Consider the motion of a charged particle in the limit in which the electromagnetic fields experienced by the particle do not vary much in a gyroperiod: i.e.,

$$\rho\,\vert\nabla{\bf B}\vert \ll B,$$ (56)

$$\frac{1}{{\Omega}}\frac{\partial B}{\partial t} \ll B.$$ (57)

The electric force is assumed to be comparable to the magnetic force. To keep track of the order of the various quantities, we introduce the parameter $\epsilon$ as a book-keeping device, and make the substitution $\rho\rightarrow \epsilon\,\rho$, as well as $({\bf E}, {\bf B}, {\Omega}) \rightarrow \epsilon^{-1}({\bf E}, {\bf B}, {\Omega})$. The parameter $\epsilon$ is set to unity in the final answer.

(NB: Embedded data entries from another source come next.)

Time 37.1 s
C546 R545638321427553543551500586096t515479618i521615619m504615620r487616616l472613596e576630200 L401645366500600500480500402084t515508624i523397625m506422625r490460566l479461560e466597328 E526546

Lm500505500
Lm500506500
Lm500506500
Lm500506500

In order to make use of the technique described in the previous section, we write the dynamical equations in first-order differential form,

$$\frac{d{\bf r}}{dt} = {\bf v},$$ (58)

$$\frac{d{\bf v}}{dt} = \frac{e}{\epsilon\,m} \,({\bf E} + {\bf v}\times {\bf B}),$$ (59)

and seek a change of variables,

$${\bf r} = {\bf R} + \epsilon\,\mbox{\boldmath$\rho$}({\bf R}, {\bf U}, t, \gamma),$$ (60)

$${\bf v} = {\bf U} + {\bf u} ({\bf R}, {\bf U}, t, \gamma),$$ (61)

such that the new guiding centre variables ${\bf R}$ and ${\bf U}$ are free of oscillations along the particle trajectory. Here, $\gamma$ is a new independent variable describing the phase of the gyrating particle. The functions $\mbox{\boldmath$\rho$}$ and ${\bf u}$ represent the gyration radius and velocity, respectively. We require periodicity of these functions with respect to their last argument, with period $2\pi$, and with vanishing mean:

$$\langle \mbox{\boldmath$\rho$}\rangle = \langle {\bf u} \rangle = {\bf0}.$$ (62)

Here, the angular brackets refer to the average over a period in $\gamma$.

The equation of motion is used to determine the coefficients in the expansion of $\mbox{\boldmath$\rho$}$ and ${\bf u}$:

$$\mbox{\boldmath$\rho$} = \mbox{\boldmath$\rho$}_0({\bf R}, {\bf U}, t, \gamma) + \epsilon\,\mbox{\boldmath$\rho$}_1({\bf R}, {\bf U}, t, \gamma) + \cdots,$$ (63)

$${\bf u} = {\bf u}_0({\bf R}, {\bf U}, t, \gamma) + \epsilon\,{\bf u}_1({\bf R}, {\bf U}, t, \gamma) + \cdots.$$ (64)

The dynamical equation for the gyrophase is likewise expanded, assuming that $d\gamma/dt \simeq {\Omega} = O(\epsilon^{-1})$,

$$\frac{d\gamma}{dt} = \epsilon^{-1}\,\omega_{-1}({\bf R}, {\bf U}, t) + \omega_0({\bf R}, {\bf U}, t) + \cdots.$$ (65)

In the following, we suppress the subscripts on all quantities except the guiding centre velocity ${\bf U}$, since this is the only quantity for which the first-order corrections are calculated.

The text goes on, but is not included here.